Farm owner cleared over drug charges

A Monmouthshire farm owner accused of plotting to grow cannabis was cleared last week after two successive juries failed to agree on verdicts.
A Monmouthshire farm owner accused of plotting to grow cannabis was cleared last week after two successive juries failed to agree on verdicts.
Last April, a jury at Gloucester crown court was discharged without returning a verdict in the case of Philip Johns, 59, of Wilcae Terrace, Raglan - and last Wednesday (5th March) the same thing happened with a second jury.
After a retirement of more than six hours the foreman of the retrial jury said they were unlikely to agree even if given more time.
Judge Jamie Tabor QC discharged them - and prosecutor Ian Dixey then announced he would not be seeking another retrial.
He offered no further evidence and the judge formally found Mr Johns not guilty.
Mr Johns, who owns Glannau Farm at Lydart, near Monmouth, had been accused of growing 143 cannabis plants there as part of a bigger conspiracy which also involved sites in Cinderford, Gloucestershire, and Tenbury Wells, Worcestershire.
The jury heard that when police raided Glannau Farm they found the 143 cannabis plants and 150 seedlings growing in three lorry containers in the grounds.
The containers were partly below ground and had a water supply and electricity being channelled from the farmhouse.
Mr Johns denied conspiring with two other men, Andrew O'Donnell and Robert Ockleton, to produce cannabis between 1st April 2011 and 14th July 2012.
He also denied abstracting electricity to power the light and heat in the containers.
Prosecutor Ian Dixey said the trail that led to Mr Johns' farm started on 1st March 2010 when police keeping surveillance on O'Donnell and Ockleton saw them meet and go to the Quedgeley East Business Park near Gloucester.
There they bought £3,500 worth of hydroponic growing equipment from a business called Cultim8 and they drove it to an area near Chippenham.
They then transferred some of the equipment to another vehicle which police followed to Mr Johns' farm near Trellech, said Mr Dixey.
Later, an industrial unit on the Forest Vale business park in Cinderford was raided and there 400 cannabis plants were found growing - part of the same alleged plot, he said.
On 8th May officers with a search warrant went to the farm and arrested Mr Johns. They found the containers full of cannabis plants and later tests showed Ockleton's DNA was on an Oasis Citrus bottle at the scene.
Mr Johns was arrested and told police he had rented out the containers for furniture storage and had no idea there was cannabis growing inside.

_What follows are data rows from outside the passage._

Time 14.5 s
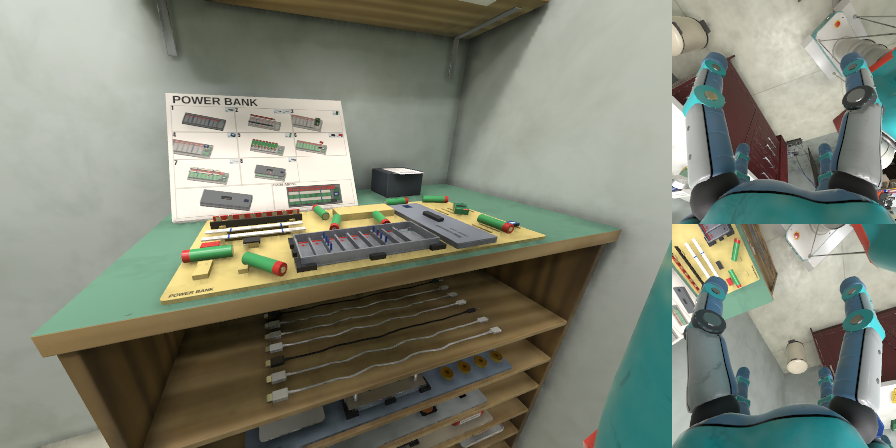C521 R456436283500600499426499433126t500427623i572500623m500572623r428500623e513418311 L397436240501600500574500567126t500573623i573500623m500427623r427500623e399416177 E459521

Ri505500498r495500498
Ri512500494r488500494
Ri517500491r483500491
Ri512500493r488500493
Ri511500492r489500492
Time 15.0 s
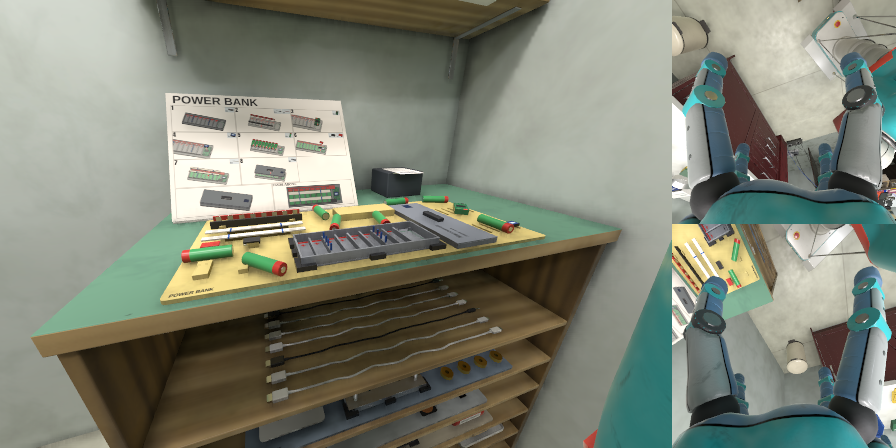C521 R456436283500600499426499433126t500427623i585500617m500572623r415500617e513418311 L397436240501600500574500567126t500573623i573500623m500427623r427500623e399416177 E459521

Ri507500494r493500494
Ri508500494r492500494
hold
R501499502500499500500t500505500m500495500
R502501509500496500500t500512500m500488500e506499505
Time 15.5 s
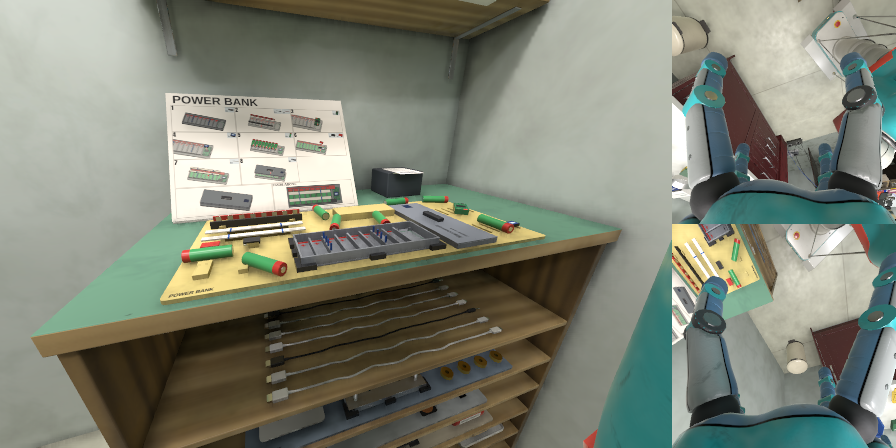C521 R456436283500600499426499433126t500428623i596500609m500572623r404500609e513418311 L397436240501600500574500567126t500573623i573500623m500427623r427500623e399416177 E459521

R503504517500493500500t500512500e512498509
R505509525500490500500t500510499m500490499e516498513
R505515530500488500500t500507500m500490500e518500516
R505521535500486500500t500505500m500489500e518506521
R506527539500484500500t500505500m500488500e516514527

On 13th July that year the police re-arrested all three alleged conspirators and a raid on O'Donnell's farm in Tenbury Wells revealed a subterranean cannabis growing operation in four buried shipping containers and a steel portakabin.
O'Donnell, the alleged mastermind of the plot, had three mobile phones - each of which had Mr Johns' number on it, said Mr Dixey.

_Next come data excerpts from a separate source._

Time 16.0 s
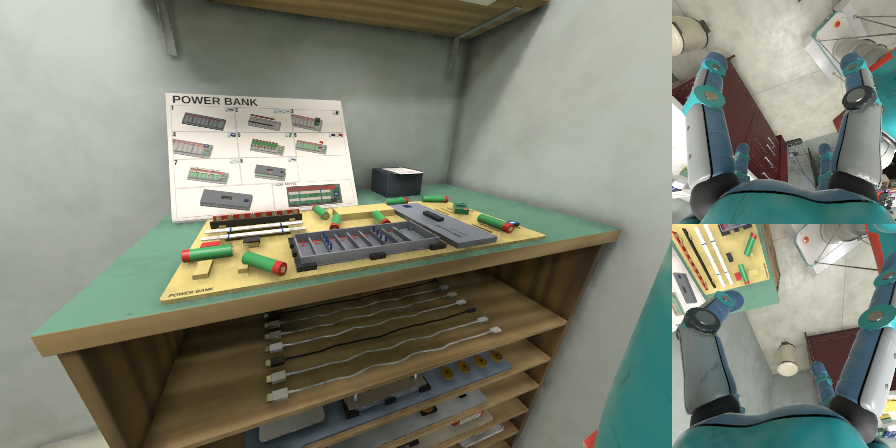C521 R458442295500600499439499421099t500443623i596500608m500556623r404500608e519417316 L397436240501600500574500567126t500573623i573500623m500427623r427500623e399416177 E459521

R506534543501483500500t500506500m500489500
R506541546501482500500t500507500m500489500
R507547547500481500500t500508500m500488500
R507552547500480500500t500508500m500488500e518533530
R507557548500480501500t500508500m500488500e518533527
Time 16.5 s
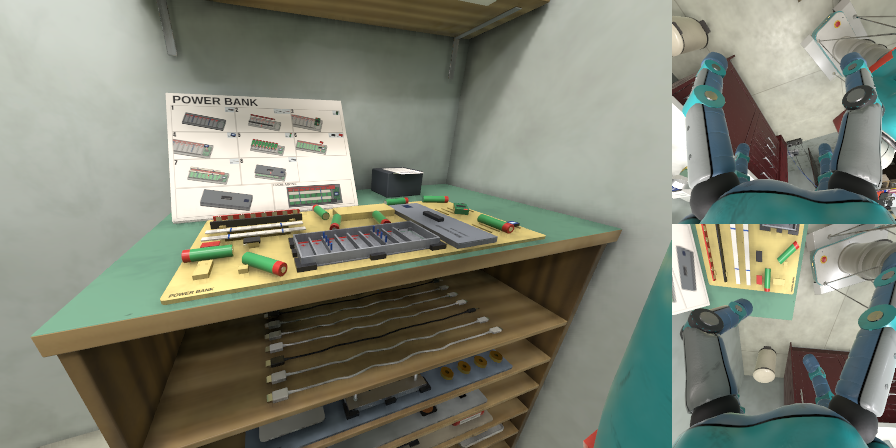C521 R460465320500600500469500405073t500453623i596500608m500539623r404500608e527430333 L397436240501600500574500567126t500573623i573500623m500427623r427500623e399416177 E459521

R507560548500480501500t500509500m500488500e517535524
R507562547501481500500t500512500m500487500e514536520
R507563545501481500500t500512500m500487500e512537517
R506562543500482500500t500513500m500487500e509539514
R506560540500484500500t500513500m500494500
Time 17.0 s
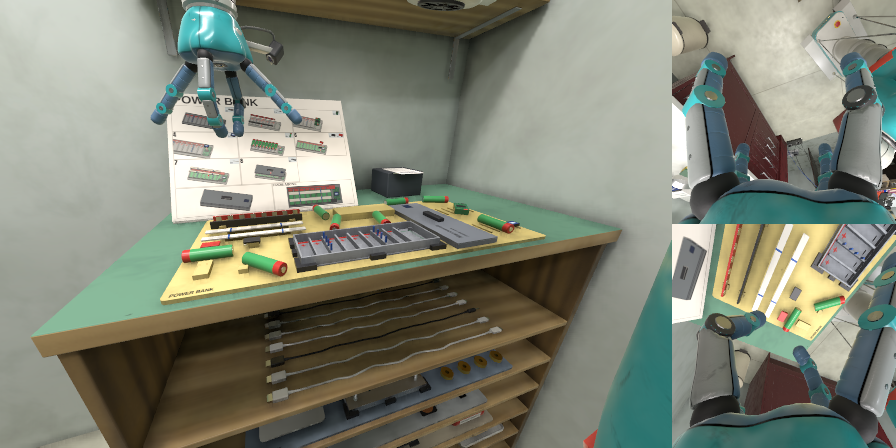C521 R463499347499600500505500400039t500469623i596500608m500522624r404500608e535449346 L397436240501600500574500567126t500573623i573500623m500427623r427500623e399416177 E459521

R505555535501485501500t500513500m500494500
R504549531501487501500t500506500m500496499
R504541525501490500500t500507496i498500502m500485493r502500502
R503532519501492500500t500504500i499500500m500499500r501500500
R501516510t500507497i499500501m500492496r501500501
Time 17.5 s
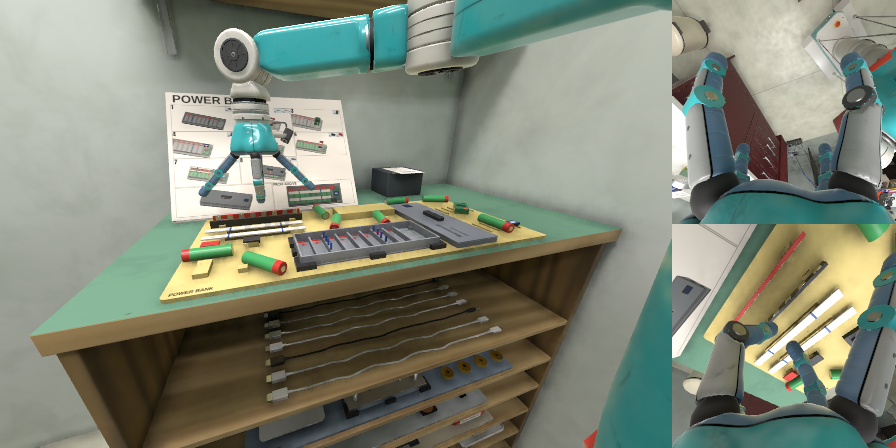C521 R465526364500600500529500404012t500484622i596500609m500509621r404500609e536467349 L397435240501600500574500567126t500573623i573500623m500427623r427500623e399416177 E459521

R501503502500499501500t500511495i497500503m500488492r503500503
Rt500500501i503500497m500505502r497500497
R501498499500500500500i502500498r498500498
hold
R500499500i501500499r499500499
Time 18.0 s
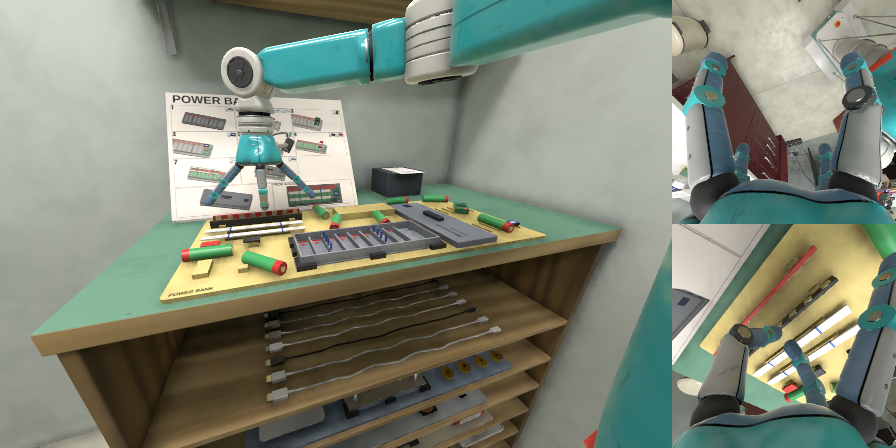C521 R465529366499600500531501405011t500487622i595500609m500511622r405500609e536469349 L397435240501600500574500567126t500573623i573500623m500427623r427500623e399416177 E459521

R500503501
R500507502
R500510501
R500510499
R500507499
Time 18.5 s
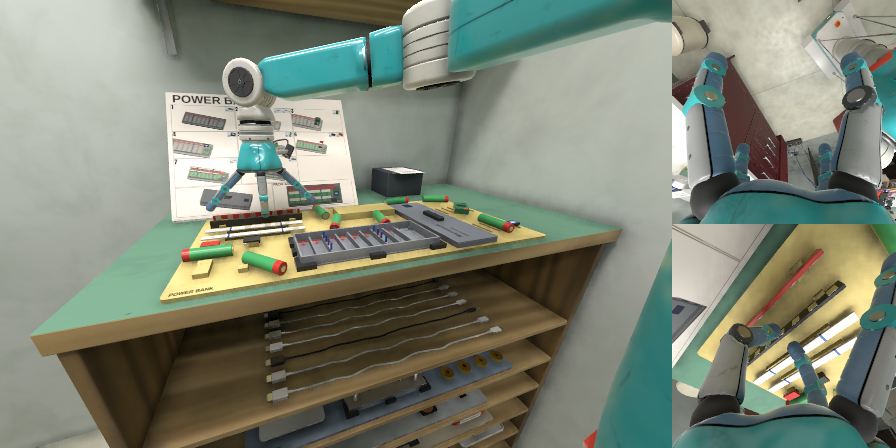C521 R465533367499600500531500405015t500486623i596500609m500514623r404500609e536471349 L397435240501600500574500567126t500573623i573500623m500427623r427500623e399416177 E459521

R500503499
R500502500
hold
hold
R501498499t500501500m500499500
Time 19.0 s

"When Mr Johns was interviewed on this occasion he said he knew Mr O'Donnell after meeting him at a machinery sale.
"He claimed his only contact with him was to do with boats.
"He also admitted knowing Mr Ockleton who, he said, had phoned him out of the blue to ask about a pony.
"He confirmed that he, Mr Johns, had financial problems and that all his savings had been spent on doing up the farm. He said he had a large mortgage and no real income to support it.
"He maintained he had not rented the units to Ockleton or O'Donnell. He said a man he didn't know had asked to rent the units for £330 to store furniture. He said he rarely saw the man after that.
"He denied that Ockleton and O'Donnell had anything to do with the units and he denied that he was aware that hydroponic equipment had been delivered there.
"He had O'Donnell's number stored in his phone under the initials JCB and claimed he did not know who that was. However the phone records show he had very regular contact with O'Donnell."
In evidence, Mr Johns told the jury it was only after O'Donnell's arrest that the light began to dawn about what had been going on.
He then thought ‘What a fool I have been' for trusting the people who were using the containers, he said.
He blamed O'Donnell, for taking advantage of him and his land.
"I regarded him as a friend," Mr Johns told the jury. "He would come down there saying he was interested in engines and machinery and asking to look at what I had got.
"He knew my routine and when I would be on the farm each day and when I wouldn't," he said.
Although he visited the farm almost every day to feed his 50 sheep, 30 horses and seven cattle, he did not see what was going on in the containers and he did not realise that the electricity supply had been by-passed, he said.
Neither did he notice large ventilation pipes which had been fitted to the containers, he said.
Ockleton and O'Donnell will be sentenced at a later date.